U.S. Intellectual History Blog

B.B. King, The Blues, and African American Identity

Last week people across the world mourned the passing of Blues legend B.B. King. His legacy as a musician has been secure for decades. One of the hardest working men in show business (at the least enough of a hard worker to have an excellent show with the hardest working man in show business, James Brown), King’s career is an example of the larger African American experience in music and American entertainment. In my post for today, I am going to consider another part of King’s legacy. Later in his career, B.B. King was gravely concerned about the status of the Blues among African American listeners. Was it still a musical form, by the 1980s, 1990s, and 2000s, being consumed by African American listeners? Or had it become a genre mainly listened to by white listeners? And, finally, why should this question matter to intellectual historians?

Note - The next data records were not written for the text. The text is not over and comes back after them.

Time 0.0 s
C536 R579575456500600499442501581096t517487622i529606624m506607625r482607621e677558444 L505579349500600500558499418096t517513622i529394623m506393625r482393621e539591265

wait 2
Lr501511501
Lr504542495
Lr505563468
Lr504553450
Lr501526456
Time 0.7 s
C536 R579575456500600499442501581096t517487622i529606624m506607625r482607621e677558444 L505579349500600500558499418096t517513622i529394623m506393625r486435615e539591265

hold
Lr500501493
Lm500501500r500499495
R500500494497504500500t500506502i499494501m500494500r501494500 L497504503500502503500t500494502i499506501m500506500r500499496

Questions about African American identity and American music have long been a concern for intellectuals, lay listeners of music, and musicians. From Al Jolson’s performances in blackface in the early 20th century, to concerns about the appropriation of “black” music by superstars such as Elvis Presley, to modern-day debates about the merits of white hip hop artists such as Eminem and Iggy Azalea, the interrelated questions of who can perform “black” music and, more importantly, just what constitutes “black” music, has shaped modern American understandings of popular music.[1] The blues has been no less plagued by this question.

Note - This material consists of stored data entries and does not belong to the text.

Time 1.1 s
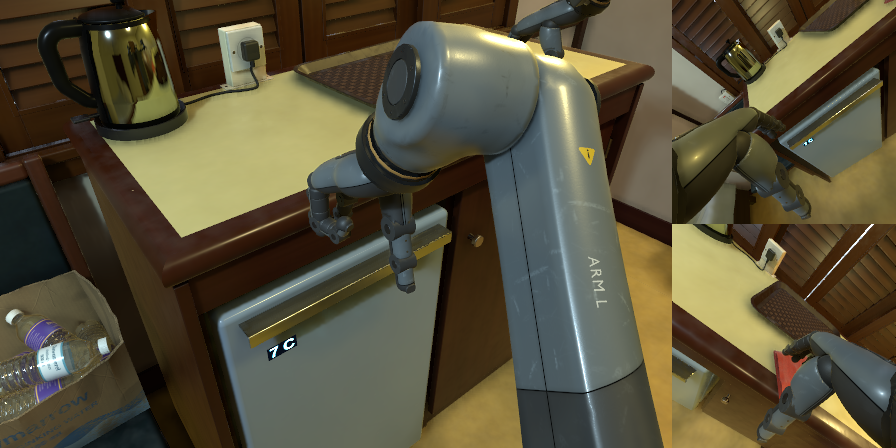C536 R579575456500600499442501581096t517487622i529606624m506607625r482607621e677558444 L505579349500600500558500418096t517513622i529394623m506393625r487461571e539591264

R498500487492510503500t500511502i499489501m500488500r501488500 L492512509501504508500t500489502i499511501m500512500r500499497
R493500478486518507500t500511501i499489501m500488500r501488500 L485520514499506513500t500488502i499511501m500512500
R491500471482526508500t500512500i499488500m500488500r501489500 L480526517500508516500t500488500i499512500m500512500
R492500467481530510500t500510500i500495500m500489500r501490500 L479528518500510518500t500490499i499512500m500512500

As far back as 1979, readers in Ebony magazine were treated to this debate. The timing of this was not a coincidence. Consider the release of a recent book, Country Soul: Making Music and Making Race in the American South by Charles L. Hughes. In this book, Hughes argues that the 1960s and 1970s were a time in which both the genres of soul and country became places where black and white southerners teased out and re-shaped ideas of southern identity in the post-Civil Rights Movement era. Of course, other historians—Jefferson Cowie in Stayin’ Alive for instance—have also written about the 1970s as a period of cultural ferment in terms of white identity, especially in the American South. Not surprising, then, that the blues would be but one place where questions of b.b._king_3011710058_1identity manifested themselves.

African American blues and rock singers in the 1970s argued whether white performers could correctly “sing” the blues. For Ray Charles, the blues was born “out of a special African-American group experience,” as paraphrased by Hollie I. West, who interviewed Charles.[2] This belief that the blues was special to African Americans precisely because of this relationship to African American history was something for which B.B. King also argued. And if you were black and not listening to the blues—well, various articles also expressed a fear among older African Americans that their legacy and heritage were being forgotten. Take notice of the language from this 1979 essay about white Americans singing the blues: “And while young Whites listen to traditional bluesmen, young Blacks support groups such as Earth, Wind and Fire and the O’Jays, musicians whose flashy style and breezy art fits the contemporary Black lifestyle—and dance steps—of young Blacks more than Muddy Waters’ or Joe Turner’s.”[3] In other words, the question becomes: what does it mean for African American culture when the blues is no longer in vogue?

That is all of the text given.